The serum levels of RANKL and OPG were determined using commercial ELISA kits (RANKL: Cat. NO. MTR00; OPG: Cat. No. MOP00) (R&D Systems, Minneapolis, MN, USA) in conformity with the following instructions. Briefly, all microtitre plates were coated overnight at 4 °C with antibodies against mouse RANKL and OPG. Subsequently, the plates were blocked, samples and standards were added at various dilutions in duplicate and incubated at 4 °C for 24 h. Plates were washed 3 times with buffer, and antibodies were added to the wells. Plates were incubated at room temperature for 1 h, washed, and 50 µL of avidin-HRP was added. The color reagent o-phenyl-enediamine was added 15 min later, and the plates were incubated in the dark at 37 °C for 15–20 minutes. The enzyme reaction was stopped with H₂SO₄ and the absorbance was measured at 490 nm. Values were expressed in pg/mL.
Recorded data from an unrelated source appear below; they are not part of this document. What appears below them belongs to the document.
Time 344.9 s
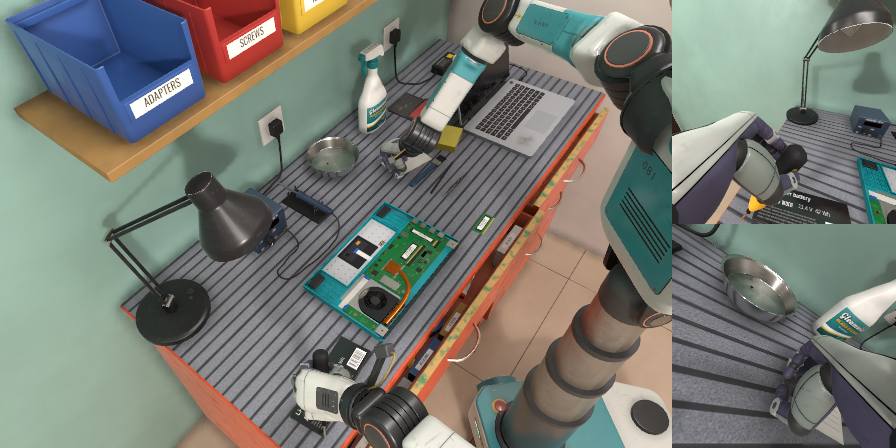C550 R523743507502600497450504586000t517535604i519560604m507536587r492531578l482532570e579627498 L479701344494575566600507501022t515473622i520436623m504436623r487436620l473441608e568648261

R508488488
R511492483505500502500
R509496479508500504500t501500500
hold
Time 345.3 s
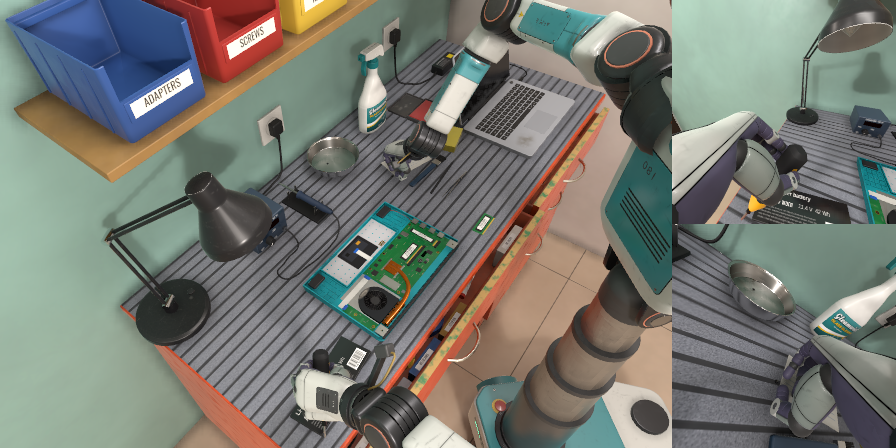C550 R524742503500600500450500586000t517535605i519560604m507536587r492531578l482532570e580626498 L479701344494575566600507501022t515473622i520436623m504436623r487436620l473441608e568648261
3.10. Statistical Analysis

Experiments were conducted separately at least three times and all data are presented as the mean ± standard deviation (SD). All statistical analyses were performed by using SPSS (Korean version 14.0). The statistical differences were analyzed using one-way analysis of variance (ANOVA) followed by Tukey’s post hoc test. p-values less than 0.05 were considered significant.

4. Conclusions

APE restored LPS-induced bone erosion in a murine model and it was revealed that its underlying mechanism was APE inhibition of osteoclast differentiation and bone resorbing activity through direct inactivation of both c-Fos and NFATc1, without affecting various RANKL-induced early signaling pathways, such as MAPKs and calcium signaling. Consequently, it is the first demonstration of the anti-osteoclast activity of APE on bone destruction, suggesting the potential promise of APE as an agent against bone-related disorders, including osteoporosis.